The burden of belief is not what it allows you to do to other people, but what you're willing to do to yourself in the name of your values. This leads Burt to assert that Lincoln really did not foresee emancipation and racial equality in 1858; one reason why he was able to deal so effectively with the border states in the Civil War is that "his mind was another Maryland," which is to say he was a man of racial prejudices just as his fellow citizens were. But he was ultimately able to contemplate the "implictness" of his antislavery commitments, and to act on them when their force of their moral logic became clear -- not Union versus freedom, or even Union through freedom, but Union as freedom -- and time was right. And, thanks to Douglas, to explain them unforgettably at Gettysburg and in the Second Inaugural.

Again, this is a big, sprawling book. And it's not entirely persuasive. (For one dissent, see Allen Guelzo's recent review in the Wall Street Journal.) I elected to skip over some of the minutiae, like that surrounding variant bills and amendments of the Kansas-Nebraska Act; for a non-historian, Burt goes pretty deep into the weeds. I'd have to read it again to figure out how to trim it, but a to me a book this size is almost always guilty unless proven innocent.

Ironically, there are also some surprising omissions. I found myself wondering, for example, how non-violence figures into all of this. Martin Luther King, Jr. shows up twice in passing. This is no anachronistic query for clarification, not only because of the range of modern voices that pepper Burt's discourse, but also because the roots of King's philosophy can of course be found in antebellum abolitionists like Henry David Thoreau and William Lloyd Garrison -- but without the self-righteousness that has always limited their appeal. I raise the question less as a complaint than a desire to understand if and how a moral giant like King, who also managed to combine unshakeable moral conviction with a sense of sin, compares with Lincoln.

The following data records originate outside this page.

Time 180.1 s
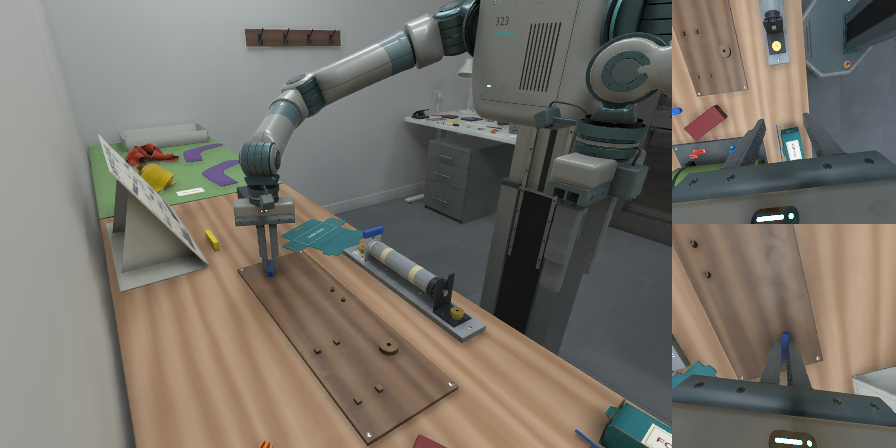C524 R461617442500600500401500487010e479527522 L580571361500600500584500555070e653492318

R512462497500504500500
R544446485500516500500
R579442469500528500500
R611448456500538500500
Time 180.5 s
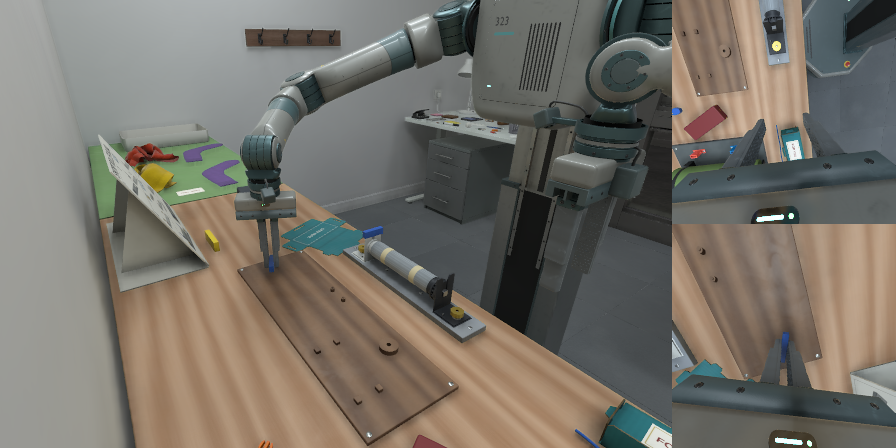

Even more surprising in a book with the word "pragmatism" in it is the absence of William James. That's especially true because Burt's use of "implicitness" has a distinctly Jamesian ring: truth inhering in action. Surely there should have been room somewhere for Lincoln of American philosophy.

All this said, I'm making space on my overstuffed shelves for Lincoln's Tragic Pragmatism. This is a book I expect to be picking up and thumbing through for years to come. That's not only because I may someday really want to know what was actually in the Toombs bill of 1857 or the various provisions of the Crittenden Compromise. It's also because I may need some help figuring out What Would Lincoln Do. His judgment may not have been divine. But I'm only human.